I’d have to second the parasite concern. I used to joke with my ex about this very issue, because she grew up eating west coast sushi and I grew up eating prairie oysters. There are no sushi bars in Montana, so I’d suggest she cut up the trout we caught.

She was adamant about the parasites being a threat for freshwater fish. Since she had 2 degrees in wildlife biology, I always believed her. And we were talking about head of the drainage, 7,000 feet in the mountain, pink meat rainbow and brown trout.

Fresh water fish do tend to have parasites, though they also exist in marine fish. Kudoa is a disease that the salmon farming industry absolutely hates, hence the antibiotics. It ends up leaving tiney cysts in the flesh that you can’t see when processing the fish.
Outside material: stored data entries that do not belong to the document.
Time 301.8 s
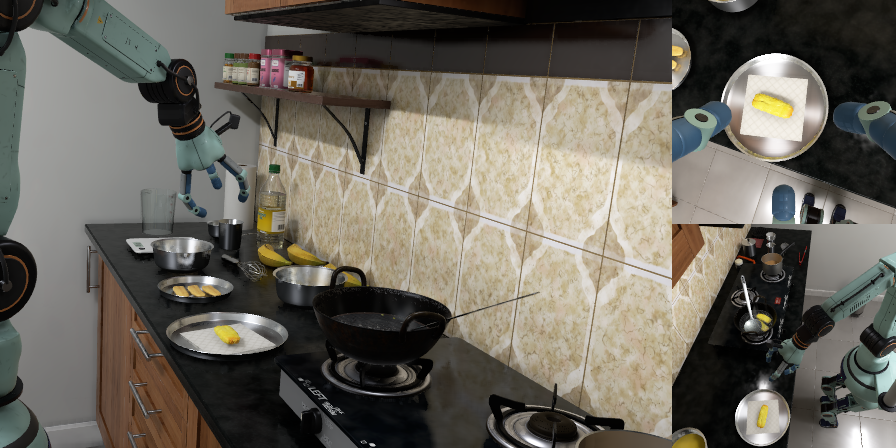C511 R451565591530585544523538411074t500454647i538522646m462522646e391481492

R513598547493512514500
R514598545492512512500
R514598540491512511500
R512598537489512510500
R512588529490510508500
But after you freeze or cook it, sometimes even neither, the meat quite litterally turns to mush (like, applesauce mush) and it grosses people out. Freshwater fish too, depending on the water they came from, can have a particularly strong “fishey” taste that comes from geosmin (a chemical produced by some types of algae). This is most typical of eutrophic or low turn-over bodies of water. When I was in Thailand, the natives much preferred marine fish, even though there were just as many fresh water fish available. The taste is better to them, especially since the freshwater is quite warm and turbid (= very fishey taste). The salmon is real good when cold smoked and thinly sliced… about half the worlds salmon is now farmed, and it tastes just fine to me (used to get it free when I worked for the salmon farming company). The tast of FW fish will also depend on what species they are. Trout tend to be more oily than some others, though a big part of the taste still comes from the water they came from. Freezing will kill some parasites, but not all.